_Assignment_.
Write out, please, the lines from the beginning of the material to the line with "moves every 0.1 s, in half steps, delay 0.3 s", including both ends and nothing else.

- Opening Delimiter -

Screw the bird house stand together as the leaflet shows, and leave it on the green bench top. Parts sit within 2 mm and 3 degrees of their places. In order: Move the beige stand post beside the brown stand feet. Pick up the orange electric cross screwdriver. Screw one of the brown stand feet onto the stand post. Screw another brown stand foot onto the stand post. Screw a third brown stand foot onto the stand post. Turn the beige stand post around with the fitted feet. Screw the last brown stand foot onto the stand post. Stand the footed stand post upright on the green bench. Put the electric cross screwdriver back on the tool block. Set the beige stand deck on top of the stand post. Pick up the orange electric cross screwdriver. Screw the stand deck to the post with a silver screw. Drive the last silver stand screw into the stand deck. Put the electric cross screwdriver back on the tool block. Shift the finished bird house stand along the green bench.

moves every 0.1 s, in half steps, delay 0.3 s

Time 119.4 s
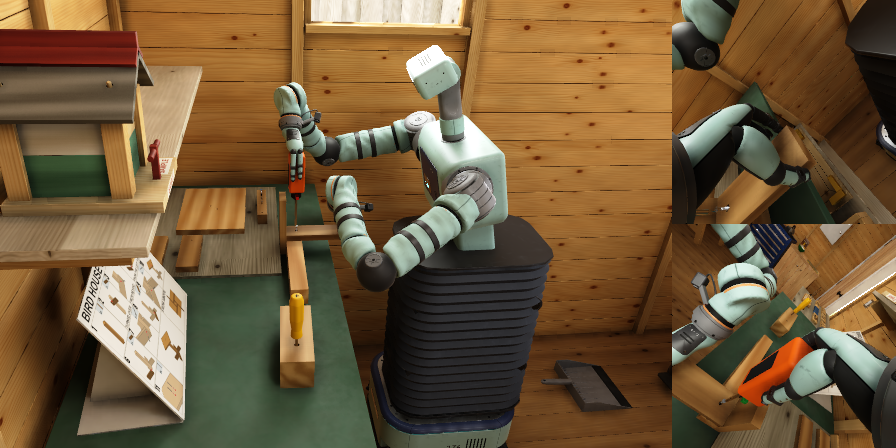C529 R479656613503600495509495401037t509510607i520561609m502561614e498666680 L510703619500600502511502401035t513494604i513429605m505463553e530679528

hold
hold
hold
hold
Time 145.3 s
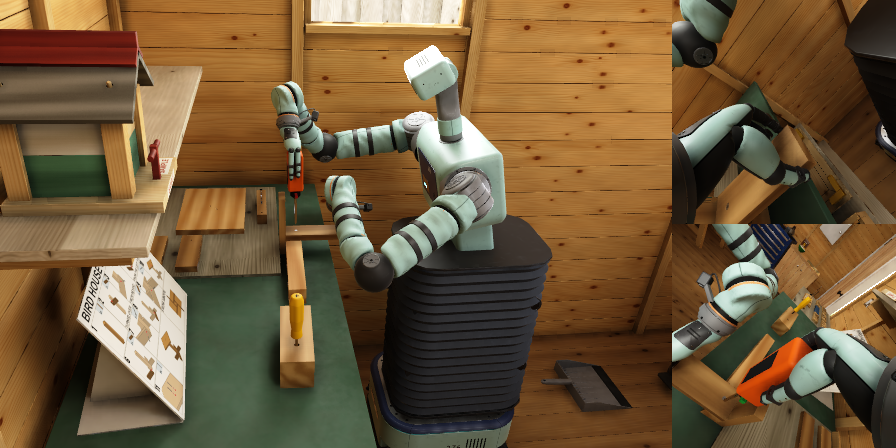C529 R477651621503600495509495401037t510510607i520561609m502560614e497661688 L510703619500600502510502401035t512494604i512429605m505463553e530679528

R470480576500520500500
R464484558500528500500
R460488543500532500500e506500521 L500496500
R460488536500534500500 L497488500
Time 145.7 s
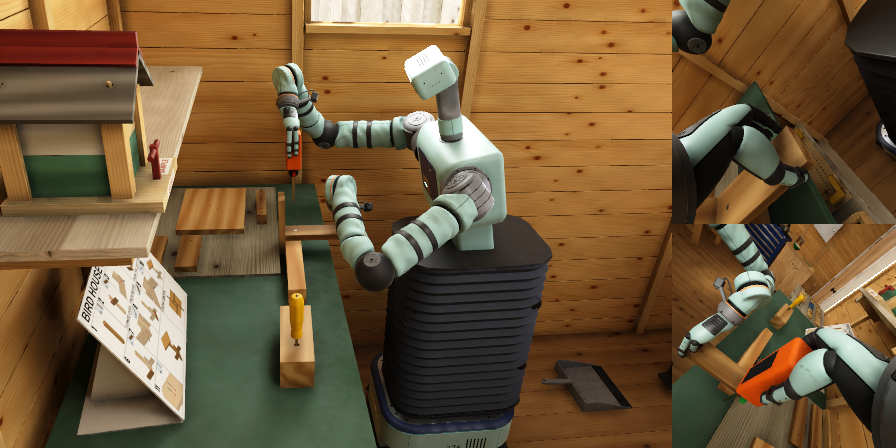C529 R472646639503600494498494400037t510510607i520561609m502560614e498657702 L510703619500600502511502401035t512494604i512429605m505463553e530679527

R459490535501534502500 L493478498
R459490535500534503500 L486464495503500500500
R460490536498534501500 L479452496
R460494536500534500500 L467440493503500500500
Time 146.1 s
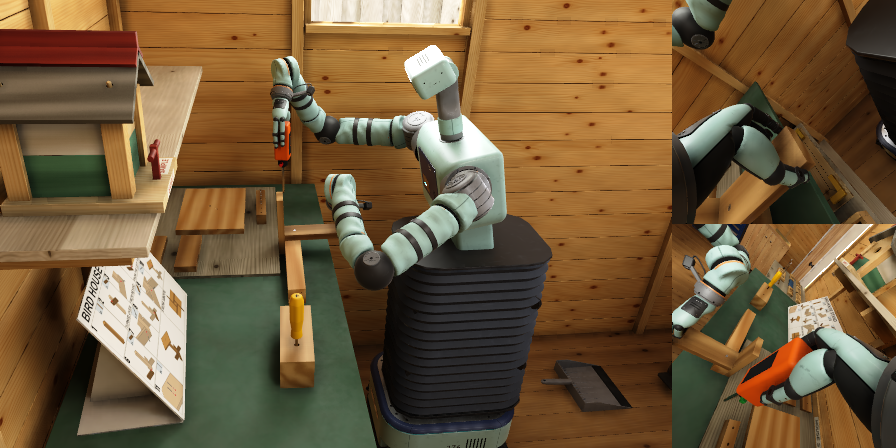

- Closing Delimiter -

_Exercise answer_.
Screw the bird house stand together as the leaflet shows, and leave it on the green bench top. Parts sit within 2 mm and 3 degrees of their places. In order: Move the beige stand post beside the brown stand feet. Pick up the orange electric cross screwdriver. Screw one of the brown stand feet onto the stand post. Screw another brown stand foot onto the stand post. Screw a third brown stand foot onto the stand post. Turn the beige stand post around with the fitted feet. Screw the last brown stand foot onto the stand post. Stand the footed stand post upright on the green bench. Put the electric cross screwdriver back on the tool block. Set the beige stand deck on top of the stand post. Pick up the orange electric cross screwdriver. Screw the stand deck to the post with a silver screw. Drive the last silver stand screw into the stand deck. Put the electric cross screwdriver back on the tool block. Shift the finished bird house stand along the green bench.

moves every 0.1 s, in half steps, delay 0.3 s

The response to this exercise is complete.